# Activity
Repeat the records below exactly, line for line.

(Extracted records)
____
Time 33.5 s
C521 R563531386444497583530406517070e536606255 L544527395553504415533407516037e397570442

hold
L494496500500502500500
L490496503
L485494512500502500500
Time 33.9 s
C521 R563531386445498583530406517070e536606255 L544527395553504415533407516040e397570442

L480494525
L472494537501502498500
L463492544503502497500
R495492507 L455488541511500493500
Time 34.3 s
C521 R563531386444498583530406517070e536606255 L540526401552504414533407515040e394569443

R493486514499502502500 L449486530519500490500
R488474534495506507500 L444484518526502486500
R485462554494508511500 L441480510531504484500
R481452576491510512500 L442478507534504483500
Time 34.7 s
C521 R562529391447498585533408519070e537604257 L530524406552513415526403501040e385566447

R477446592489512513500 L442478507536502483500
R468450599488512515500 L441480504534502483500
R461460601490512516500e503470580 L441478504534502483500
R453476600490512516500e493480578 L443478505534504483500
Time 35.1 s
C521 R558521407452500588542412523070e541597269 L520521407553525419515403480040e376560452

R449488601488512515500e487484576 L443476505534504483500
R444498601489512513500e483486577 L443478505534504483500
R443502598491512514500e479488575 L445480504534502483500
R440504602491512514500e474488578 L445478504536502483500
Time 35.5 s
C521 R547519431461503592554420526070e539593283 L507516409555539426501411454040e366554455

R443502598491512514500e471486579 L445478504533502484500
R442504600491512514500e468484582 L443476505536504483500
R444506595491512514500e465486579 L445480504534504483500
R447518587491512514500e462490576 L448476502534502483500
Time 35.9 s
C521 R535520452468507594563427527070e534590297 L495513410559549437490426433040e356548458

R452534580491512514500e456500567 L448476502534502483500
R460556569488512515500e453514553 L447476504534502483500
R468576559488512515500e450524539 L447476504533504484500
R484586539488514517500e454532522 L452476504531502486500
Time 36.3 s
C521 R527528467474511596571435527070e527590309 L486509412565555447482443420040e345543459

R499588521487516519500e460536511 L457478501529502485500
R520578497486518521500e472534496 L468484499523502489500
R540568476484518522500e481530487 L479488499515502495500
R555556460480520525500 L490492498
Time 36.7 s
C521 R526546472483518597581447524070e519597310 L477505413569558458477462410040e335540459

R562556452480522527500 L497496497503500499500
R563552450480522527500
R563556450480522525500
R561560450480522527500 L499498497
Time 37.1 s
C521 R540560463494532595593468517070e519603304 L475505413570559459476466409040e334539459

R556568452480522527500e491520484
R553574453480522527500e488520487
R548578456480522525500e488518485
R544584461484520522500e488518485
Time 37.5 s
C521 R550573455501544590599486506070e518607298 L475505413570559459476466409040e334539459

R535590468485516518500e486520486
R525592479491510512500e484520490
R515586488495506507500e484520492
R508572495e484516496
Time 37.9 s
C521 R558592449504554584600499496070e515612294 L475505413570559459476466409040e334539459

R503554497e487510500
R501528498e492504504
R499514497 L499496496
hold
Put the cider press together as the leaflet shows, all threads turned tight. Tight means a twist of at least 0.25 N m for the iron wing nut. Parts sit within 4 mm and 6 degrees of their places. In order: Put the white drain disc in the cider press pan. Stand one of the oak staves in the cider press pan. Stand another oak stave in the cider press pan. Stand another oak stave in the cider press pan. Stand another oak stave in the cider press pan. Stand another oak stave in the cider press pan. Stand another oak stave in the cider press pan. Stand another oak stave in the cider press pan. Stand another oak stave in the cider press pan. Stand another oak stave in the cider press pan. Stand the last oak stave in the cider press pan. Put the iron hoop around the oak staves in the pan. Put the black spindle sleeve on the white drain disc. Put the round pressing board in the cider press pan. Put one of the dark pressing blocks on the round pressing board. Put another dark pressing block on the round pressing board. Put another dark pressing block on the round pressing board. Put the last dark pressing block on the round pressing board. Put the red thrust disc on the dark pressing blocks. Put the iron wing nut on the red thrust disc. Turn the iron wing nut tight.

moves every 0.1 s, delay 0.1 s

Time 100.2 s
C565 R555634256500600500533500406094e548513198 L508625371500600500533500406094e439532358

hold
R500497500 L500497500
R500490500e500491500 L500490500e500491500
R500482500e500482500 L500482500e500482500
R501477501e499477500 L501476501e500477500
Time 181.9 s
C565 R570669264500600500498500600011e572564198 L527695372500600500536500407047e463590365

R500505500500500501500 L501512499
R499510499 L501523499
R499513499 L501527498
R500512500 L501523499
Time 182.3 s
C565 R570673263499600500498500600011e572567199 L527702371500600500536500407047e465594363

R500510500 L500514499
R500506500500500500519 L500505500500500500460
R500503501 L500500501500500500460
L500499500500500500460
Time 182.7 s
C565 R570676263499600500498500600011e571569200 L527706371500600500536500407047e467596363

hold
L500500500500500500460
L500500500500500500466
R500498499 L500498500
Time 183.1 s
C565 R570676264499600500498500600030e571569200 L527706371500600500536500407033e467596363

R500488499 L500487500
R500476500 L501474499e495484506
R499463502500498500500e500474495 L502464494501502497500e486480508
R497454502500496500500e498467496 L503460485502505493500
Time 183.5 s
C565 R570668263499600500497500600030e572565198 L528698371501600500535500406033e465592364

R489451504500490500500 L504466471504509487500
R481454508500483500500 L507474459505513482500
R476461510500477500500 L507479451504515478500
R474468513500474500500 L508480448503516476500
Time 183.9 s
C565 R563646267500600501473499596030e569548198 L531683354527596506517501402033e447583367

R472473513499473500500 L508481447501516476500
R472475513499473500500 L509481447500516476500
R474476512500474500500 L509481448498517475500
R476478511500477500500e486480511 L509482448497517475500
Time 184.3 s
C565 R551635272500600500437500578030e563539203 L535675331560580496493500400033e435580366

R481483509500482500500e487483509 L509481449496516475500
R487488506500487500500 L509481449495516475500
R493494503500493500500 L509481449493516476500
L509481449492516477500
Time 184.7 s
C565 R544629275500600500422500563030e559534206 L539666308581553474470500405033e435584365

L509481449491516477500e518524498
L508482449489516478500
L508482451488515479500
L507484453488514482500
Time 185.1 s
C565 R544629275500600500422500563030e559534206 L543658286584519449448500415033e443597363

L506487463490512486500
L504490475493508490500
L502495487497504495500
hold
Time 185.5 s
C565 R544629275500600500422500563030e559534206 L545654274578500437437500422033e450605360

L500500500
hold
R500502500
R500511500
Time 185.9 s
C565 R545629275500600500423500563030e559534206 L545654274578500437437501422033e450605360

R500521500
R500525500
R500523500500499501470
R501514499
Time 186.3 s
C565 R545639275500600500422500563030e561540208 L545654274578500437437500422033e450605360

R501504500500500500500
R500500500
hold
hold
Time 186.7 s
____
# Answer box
Time 33.5 s
C521 R563531386444497583530406517070e536606255 L544527395553504415533407516037e397570442

hold
L494496500500502500500
L490496503
L485494512500502500500
Time 33.9 s
C521 R563531386445498583530406517070e536606255 L544527395553504415533407516040e397570442

L480494525
L472494537501502498500
L463492544503502497500
R495492507 L455488541511500493500
Time 34.3 s
C521 R563531386444498583530406517070e536606255 L540526401552504414533407515040e394569443

R493486514499502502500 L449486530519500490500
R488474534495506507500 L444484518526502486500
R485462554494508511500 L441480510531504484500
R481452576491510512500 L442478507534504483500
Time 34.7 s
C521 R562529391447498585533408519070e537604257 L530524406552513415526403501040e385566447

R477446592489512513500 L442478507536502483500
R468450599488512515500 L441480504534502483500
R461460601490512516500e503470580 L441478504534502483500
R453476600490512516500e493480578 L443478505534504483500
Time 35.1 s
C521 R558521407452500588542412523070e541597269 L520521407553525419515403480040e376560452

R449488601488512515500e487484576 L443476505534504483500
R444498601489512513500e483486577 L443478505534504483500
R443502598491512514500e479488575 L445480504534502483500
R440504602491512514500e474488578 L445478504536502483500
Time 35.5 s
C521 R547519431461503592554420526070e539593283 L507516409555539426501411454040e366554455

R443502598491512514500e471486579 L445478504533502484500
R442504600491512514500e468484582 L443476505536504483500
R444506595491512514500e465486579 L445480504534504483500
R447518587491512514500e462490576 L448476502534502483500
Time 35.9 s
C521 R535520452468507594563427527070e534590297 L495513410559549437490426433040e356548458

R452534580491512514500e456500567 L448476502534502483500
R460556569488512515500e453514553 L447476504534502483500
R468576559488512515500e450524539 L447476504533504484500
R484586539488514517500e454532522 L452476504531502486500
Time 36.3 s
C521 R527528467474511596571435527070e527590309 L486509412565555447482443420040e345543459

R499588521487516519500e460536511 L457478501529502485500
R520578497486518521500e472534496 L468484499523502489500
R540568476484518522500e481530487 L479488499515502495500
R555556460480520525500 L490492498
Time 36.7 s
C521 R526546472483518597581447524070e519597310 L477505413569558458477462410040e335540459

R562556452480522527500 L497496497503500499500
R563552450480522527500
R563556450480522525500
R561560450480522527500 L499498497
Time 37.1 s
C521 R540560463494532595593468517070e519603304 L475505413570559459476466409040e334539459

R556568452480522527500e491520484
R553574453480522527500e488520487
R548578456480522525500e488518485
R544584461484520522500e488518485
Time 37.5 s
C521 R550573455501544590599486506070e518607298 L475505413570559459476466409040e334539459

R535590468485516518500e486520486
R525592479491510512500e484520490
R515586488495506507500e484520492
R508572495e484516496
Time 37.9 s
C521 R558592449504554584600499496070e515612294 L475505413570559459476466409040e334539459

R503554497e487510500
R501528498e492504504
R499514497 L499496496
hold
Put the cider press together as the leaflet shows, all threads turned tight. Tight means a twist of at least 0.25 N m for the iron wing nut. Parts sit within 4 mm and 6 degrees of their places. In order: Put the white drain disc in the cider press pan. Stand one of the oak staves in the cider press pan. Stand another oak stave in the cider press pan. Stand another oak stave in the cider press pan. Stand another oak stave in the cider press pan. Stand another oak stave in the cider press pan. Stand another oak stave in the cider press pan. Stand another oak stave in the cider press pan. Stand another oak stave in the cider press pan. Stand another oak stave in the cider press pan. Stand the last oak stave in the cider press pan. Put the iron hoop around the oak staves in the pan. Put the black spindle sleeve on the white drain disc. Put the round pressing board in the cider press pan. Put one of the dark pressing blocks on the round pressing board. Put another dark pressing block on the round pressing board. Put another dark pressing block on the round pressing board. Put the last dark pressing block on the round pressing board. Put the red thrust disc on the dark pressing blocks. Put the iron wing nut on the red thrust disc. Turn the iron wing nut tight.

moves every 0.1 s, delay 0.1 s

Time 100.2 s
C565 R555634256500600500533500406094e548513198 L508625371500600500533500406094e439532358

hold
R500497500 L500497500
R500490500e500491500 L500490500e500491500
R500482500e500482500 L500482500e500482500
R501477501e499477500 L501476501e500477500
Time 181.9 s
C565 R570669264500600500498500600011e572564198 L527695372500600500536500407047e463590365

R500505500500500501500 L501512499
R499510499 L501523499
R499513499 L501527498
R500512500 L501523499
Time 182.3 s
C565 R570673263499600500498500600011e572567199 L527702371500600500536500407047e465594363

R500510500 L500514499
R500506500500500500519 L500505500500500500460
R500503501 L500500501500500500460
L500499500500500500460
Time 182.7 s
C565 R570676263499600500498500600011e571569200 L527706371500600500536500407047e467596363

hold
L500500500500500500460
L500500500500500500466
R500498499 L500498500
Time 183.1 s
C565 R570676264499600500498500600030e571569200 L527706371500600500536500407033e467596363

R500488499 L500487500
R500476500 L501474499e495484506
R499463502500498500500e500474495 L502464494501502497500e486480508
R497454502500496500500e498467496 L503460485502505493500
Time 183.5 s
C565 R570668263499600500497500600030e572565198 L528698371501600500535500406033e465592364

R489451504500490500500 L504466471504509487500
R481454508500483500500 L507474459505513482500
R476461510500477500500 L507479451504515478500
R474468513500474500500 L508480448503516476500
Time 183.9 s
C565 R563646267500600501473499596030e569548198 L531683354527596506517501402033e447583367

R472473513499473500500 L508481447501516476500
R472475513499473500500 L509481447500516476500
R474476512500474500500 L509481448498517475500
R476478511500477500500e486480511 L509482448497517475500
Time 184.3 s
C565 R551635272500600500437500578030e563539203 L535675331560580496493500400033e435580366

R481483509500482500500e487483509 L509481449496516475500
R487488506500487500500 L509481449495516475500
R493494503500493500500 L509481449493516476500
L509481449492516477500
Time 184.7 s
C565 R544629275500600500422500563030e559534206 L539666308581553474470500405033e435584365

L509481449491516477500e518524498
L508482449489516478500
L508482451488515479500
L507484453488514482500
Time 185.1 s
C565 R544629275500600500422500563030e559534206 L543658286584519449448500415033e443597363

L506487463490512486500
L504490475493508490500
L502495487497504495500
hold
Time 185.5 s
C565 R544629275500600500422500563030e559534206 L545654274578500437437500422033e450605360

L500500500
hold
R500502500
R500511500
Time 185.9 s
C565 R545629275500600500423500563030e559534206 L545654274578500437437501422033e450605360

R500521500
R500525500
R500523500500499501470
R501514499
Time 186.3 s
C565 R545639275500600500422500563030e561540208 L545654274578500437437500422033e450605360

R501504500500500500500
R500500500
hold
hold
Time 186.7 s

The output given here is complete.